Intravenous versus oral iron supplementation for iron deficiency anemia in patients with rectal cancer undergoing neoadjuvant chemoradiotherapy: a study protocol for a randomized controlled trial.
Study Goal
The researchers aimed to compare the impact of intravenous versus oral iron supplementation on iron deficiency anemia in patients with rectal cancer undergoing preoperative chemoradiotherapy.
Results Summary
The study is ongoing, so results are not yet available, but it is designed to evaluate hemoglobin normalization, changes in iron parameters, transfusion needs, and postoperative complications.
Population
Patients with primary rectal cancer and confirmed iron-deficiency anemia who are candidates for preoperative chemoradiotherapy.
Effective Dosage
Not specified
Duration
From the start of treatment to the day of admission for surgery (duration not explicitly stated).
Interactions
None mentioned
| Intervention | Direction | Endpoint | Population | Dosage | Impact | Claim # |
|---|---|---|---|---|---|---|
intravenous iron supplementation | neutral | iron deficiency anemia | patients with rectal cancer receiving preoperative chemoradiotherapy | - | evaluate the impact | #1 |
oral iron supplementation | neutral | iron deficiency anemia | patients with rectal cancer receiving preoperative chemoradiotherapy | - | evaluate the impact | #2 |
iron supplementation | neutral | - | iron-deficient patients with rectal cancer undergoing neoadjuvant chemoradiotherapy | - | investigating the effect | #3 |
iron supplementation | neutral | - | patients with rectal cancer undergoing neoadjuvant chemoradiotherapy | - | provide evidence for the benefits | #4 |
BACKGROUND: Numerous studies have been conducted to manage anemia in surgical patients through iron supplementation as an alternative to blood transfusion.
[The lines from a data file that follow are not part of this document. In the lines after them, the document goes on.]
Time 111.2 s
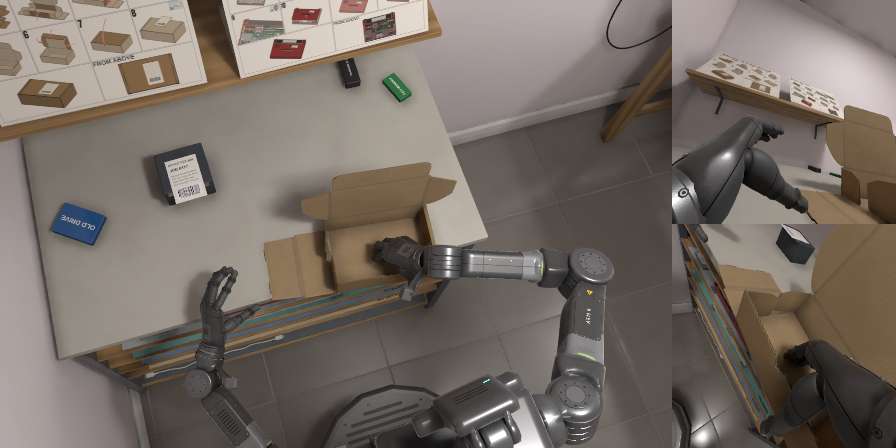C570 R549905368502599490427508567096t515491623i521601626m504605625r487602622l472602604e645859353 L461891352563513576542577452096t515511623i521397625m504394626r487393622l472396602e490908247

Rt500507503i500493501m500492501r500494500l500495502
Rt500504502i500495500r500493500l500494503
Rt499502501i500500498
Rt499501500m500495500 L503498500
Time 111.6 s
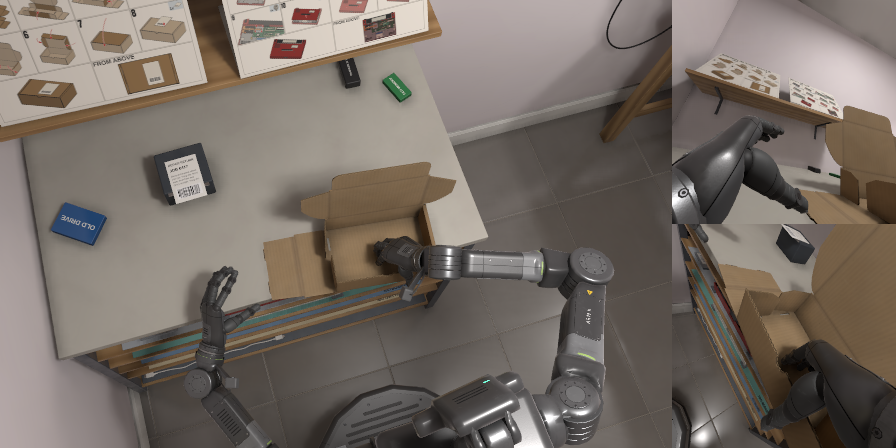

However, patients with locally advanced rectal cancer have often been excluded from these studies, due to their standard treatment involving neoadjuvant chemoradiotherapy. This study aims to evaluate the impact of intravenous versus oral iron supplementation on iron deficiency anemia in patients with rectal cancer receiving preoperative chemoradiotherapy. METHODS: This open-label, single-center, parallel, superiority, randomized trial includes patients with primary rectal cancer who are candidates for preoperative chemoradiotherapy and have confirmed iron-deficiency anemia. A total of 94 patients will be randomly assigned in a 1:1 ratio to receive either intravenous or oral iron supplementation. Stratification factors include age (> 70 vs. ≤ 70 years) and baseline serum hemoglobin levels (7-10 g/dL vs. 10-13 g/dL). The primary endpoint is the percentage of patients achieving normalized hemoglobin levels from the start of treatment to the day of admission for surgery. Secondary endpoints include changes in serum hemoglobin from baseline to postoperatively, changes in iron assay parameters, time needed to hemoglobin normalization, volume of blood transfusions required, and incidence of postoperative complications. DISCUSSION: This study is the first randomized controlled trial investigating the effect of iron supplementation in iron-deficient patients with rectal cancer undergoing neoadjuvant chemoradiotherapy. This trial is expected to provide evidence for the benefits of administering iron supplementation in patients with rectal cancer undergoing neoadjuvant chemoradiotherapy. TRIAL REGISTRATION: Clinical Research Information Service (CRIS) of Republic of Korea, KCT0009260, Registered on March 21, 2024.